Updated on 30-Apr-2025

I was five seconds into scrolling through Hive Systems’ latest password cracking chart – released just in time for World Password Day celebrated worldwide on May 1, 2025 – when a mix of dread and awe hit me. About just how vulnerable our strong password can be, and just how much we stand to lose if we aren’t careful.

Because that’s exactly what today’s hardware can do. Hive’s infamous infographic, titled Are Your Passwords in the Green?, returns this year with an updated list of grim revelations related to your password strength, explaining just how fast modern GPUs can shatter your digital defenses. 

An infographic of password alarm

Hive Systems modelled a hacker or an attacker’s attempt to guess your password, and it did so imagining the hacker was running twelve NVIDIA RTX 5090 GPUs – the kind of silicon setup that would make even crypto miners blush, which can also try to guess your password real quick. The revelations from such a hardware setup in trying to figure out someone’s password are alarming to say the least.

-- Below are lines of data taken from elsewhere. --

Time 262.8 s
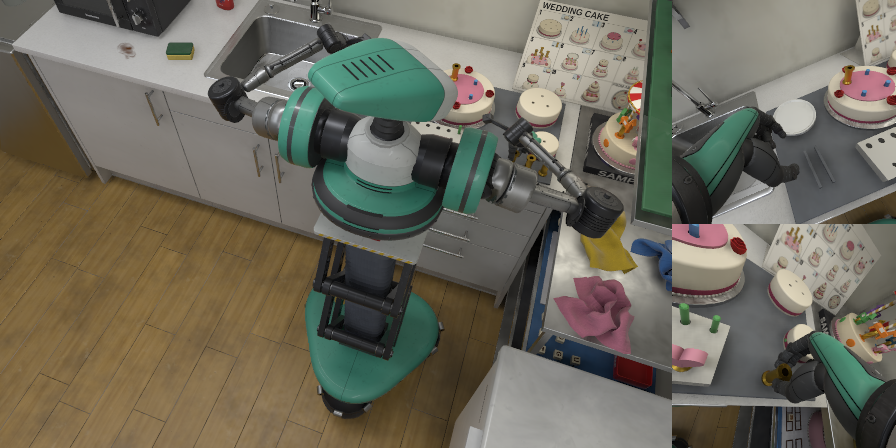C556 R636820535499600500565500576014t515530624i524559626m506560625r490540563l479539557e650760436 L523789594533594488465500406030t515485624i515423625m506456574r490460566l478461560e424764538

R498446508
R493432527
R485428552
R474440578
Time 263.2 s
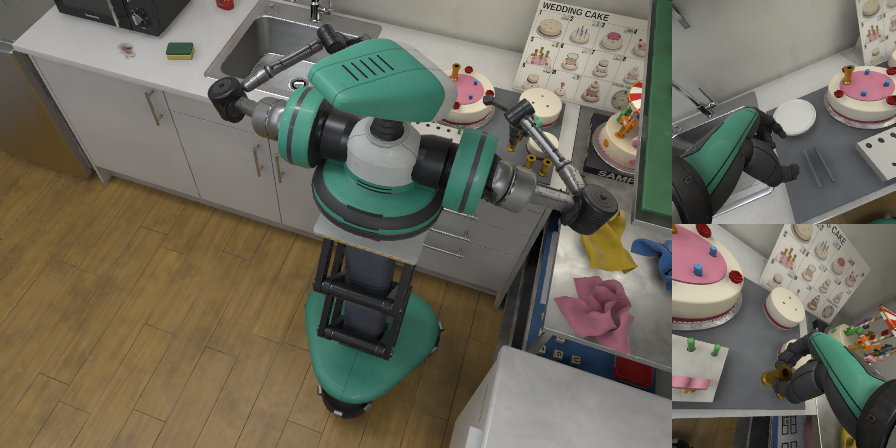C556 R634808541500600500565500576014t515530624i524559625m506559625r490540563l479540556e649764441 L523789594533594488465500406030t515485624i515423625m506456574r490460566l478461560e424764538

A basic all-lowercase eight-character password? Guessed in under a second. An eight-character combo of letters, numbers, and symbols? Cracked in less than a day. Want something that’s unbreakable and lasts years? According to Hive Systems, you’re looking at random 12-character passphrases – and even that’s starting to feel like the bare minimum of password strength now and into the near future.

For your passwords to be in the “green zone,” which Hive Systems is designating as “safe passwords,” where cracking estimates stretch into decades or centuries, they have to be more than 16 characters long with special symbols included. In other words, if your password still resembles something your fingers can type in under three seconds (hello, “qwerty123”), welcome to the red zone. Which is like most of the world, I think.

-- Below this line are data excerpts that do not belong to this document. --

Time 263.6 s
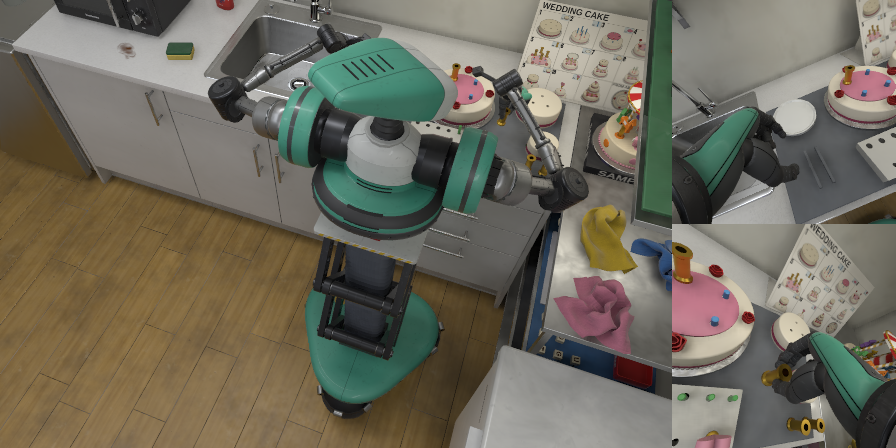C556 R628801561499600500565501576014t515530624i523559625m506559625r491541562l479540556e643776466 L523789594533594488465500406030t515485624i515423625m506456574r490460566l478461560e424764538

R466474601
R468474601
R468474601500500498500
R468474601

Also read: Deepfake AI to quantum ransomware: Top cybersecurity threats of 2025

Just to understand just how brutal password cracking has become, it helps to track the hardware curve that Hive Systems rides each year. In 2020, they used a single RTX 2080 to come up with their estimate – which increased to twelve NVIDIA RTX 4090s in 2023’s password cracking report they published two years ago. And this year, they’ve taken a dozen RTX 5090s, just to show what a dedicated hacker or hacking organisation can achieve with off-the-shelf tech that anyone can buy online or from their nearest electronics store. 

That’s right, consumer-grade hardware now delivers nation-state-grade cracking capability. And in this new reality, not having a strong password to safeguard your bank or other accounts can be catastrophic.

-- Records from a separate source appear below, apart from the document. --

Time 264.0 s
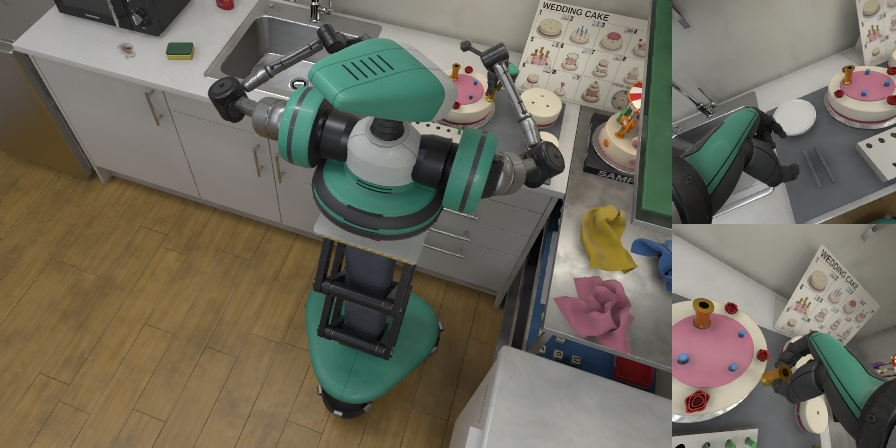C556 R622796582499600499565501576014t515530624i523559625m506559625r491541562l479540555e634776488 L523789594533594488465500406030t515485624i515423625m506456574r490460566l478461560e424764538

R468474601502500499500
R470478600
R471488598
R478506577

Because last year’s cybersecurity data reads like a disaster movie script, if you take a closer look at the worrying cyber safety trends. As much as 68% of breaches involved the “human element,” according to Verizon’s 2024 report – which includes phishing, reused passwords, and easily guessable login attempts. Over a billion records were stolen in 2024, says NordLayer. And yes, login credentials were the most common target. All of this is costing businesses about $4.9 million from cybersecurity breaches, as per IBM’s 2024 report. And that figure’s climbing faster than a GPU’s hash rate.

Also read: Cybersecurity 101: Common cyber threats and online safety concepts explained

All this is exposing a bitter truth, one that all of us have to come to terms with (if we haven’t) – the password is no longer a single line of defense. In fact, on its own, it’s a downright liability.

Passphrases > Passwords

So what’s the new best practice? Length over cleverness. Passphrases are the new ‘in thing’ for passwords.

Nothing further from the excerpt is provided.